Very generally drunkenness is recognised as a ground of extenuation. We hear from various sources that the North American Indians were exceedingly merciful to intoxicated offenders. According to Charlevoix, the Iroquois “suffer themselves to be ill used by drunken people, without defending themselves, for fear of hurting them. If you endeavour to shew them the folly of this conduct, they say, ‘Why should we hurt them? They know not what they do.’” Even “if a savage kills another belonging to his cabin, if he is drunk (and they often counterfeit drunkenness when they intend to commit such actions),[183] all the consequence is, that they pity and weep for the dead. ‘It is a misfortune (they say), the murderer knew not what he did.’”[184] James makes a similar statement with reference to the Omahas.[185] In his description of the aborigines of Pennsylvania, Blome observes, “It is rare that they fall out, if sober; and if drunk they forgive it, saying, it was the drink, and not the man that abused them.”[186] Benjamin Franklin tells us of some Indians who had misbehaved in a state of intoxication, and in consequence sent three of their old men to apologise; “the orator acknowledged the fault, but laid it upon the rum, and then endeavoured to excuse the rum.”[187] The detestable deeds which men did under the influence of pulcre, or the native Mexican wine, the Aztecs attributed to the god of wine or to the wine itself, and not in the least to the drunken man.
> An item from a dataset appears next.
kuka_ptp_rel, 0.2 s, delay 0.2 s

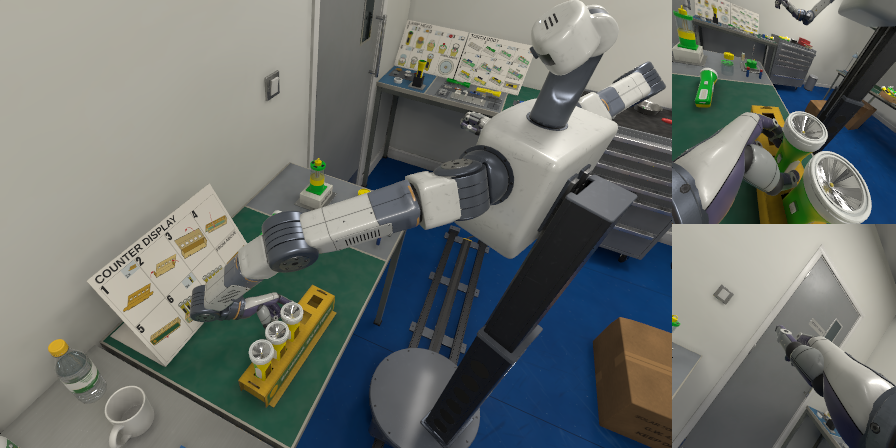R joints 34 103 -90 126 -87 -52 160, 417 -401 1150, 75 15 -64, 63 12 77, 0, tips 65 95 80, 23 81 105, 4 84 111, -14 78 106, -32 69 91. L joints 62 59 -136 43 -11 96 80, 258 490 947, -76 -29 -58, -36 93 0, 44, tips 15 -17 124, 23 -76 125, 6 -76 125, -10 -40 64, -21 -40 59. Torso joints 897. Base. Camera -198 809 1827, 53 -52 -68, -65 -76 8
Indeed, if anybody spoke ill of or insulted an intoxicated person, he was liable to be punished for disrespect to the god by which that person was supposed to be possessed. Hence, says Sahagun, it was believed, not without ground, that the Indians made themselves drunk on purpose to commit with impunity crimes for which they would have been punished if they had committed them sober.[188]
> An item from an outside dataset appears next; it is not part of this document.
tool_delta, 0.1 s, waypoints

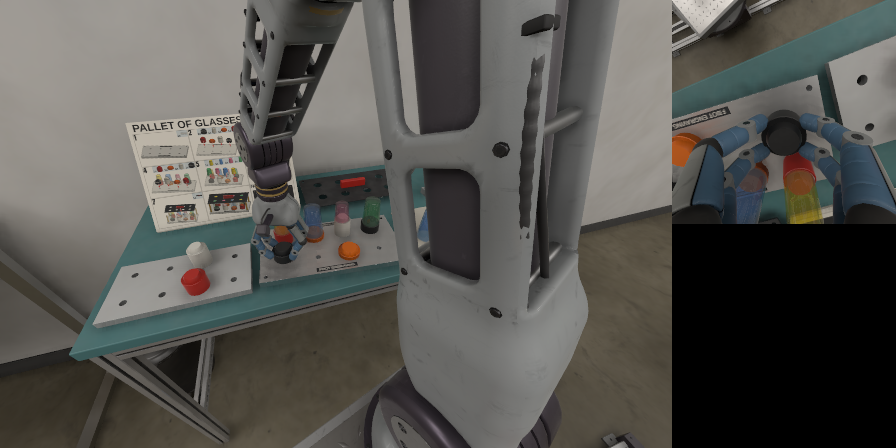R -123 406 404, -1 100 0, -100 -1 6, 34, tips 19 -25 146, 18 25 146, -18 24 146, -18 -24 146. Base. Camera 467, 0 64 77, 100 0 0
[183] Cf. Hennepin, op. cit. p. 71.

[184] Charlevoix, op. cit. ii. 23, 25. According to Loskiel (History of the Mission of the United Brethren among the Indians in North America, i. 16), the Iroquois, though they laid all the blame on the rum, punished severely murder committed in drunkenness.

[185] James, Expedition from Pittsburgh to the Rocky Mountains, i. 265.

[186] Blome, in Buchanan, North American Indians, p. 328.

[187] Franklin, Autobiography, ch. ix. (Works, i. 164).

[188] Sahagun, Historia general de las cosas de Nueva España, i. 22, vol. i. 40.

Among the Karens of India “men are not unfrequently killed in drunken broils; but such cases are not allowed by Karen custom to be a cause of action. No price can be demanded for persons who lose their lives in such circumstances. It is argued there was no malice, no intention to kill; and the person who died was perhaps as much to blame as the man who killed him; and people are not well responsible for what they do in a state of intoxication.”[189] Among the Kandhs, “for wounds, however serious, given under circumstances of extreme provocation, or in a drunken squabble, slight compensation is awarded.”[190] Among some of the Marshall Islanders blood-revenge is generally not taken for an act of homicide which has been committed in drunkenness, compensation being accepted instead.[191] So, also, according to the ancient law of the East Frisians, a man who has killed another when drunk is allowed “to buy off his neck by a sum of money paid to the king and to the relatives of the slain.”[192]

[189] Mason, in Jour. As. Soc. Bengal, xxxvii. pt. ii. 146.

[190] Macpherson, Memorials of Service in India, p. 82.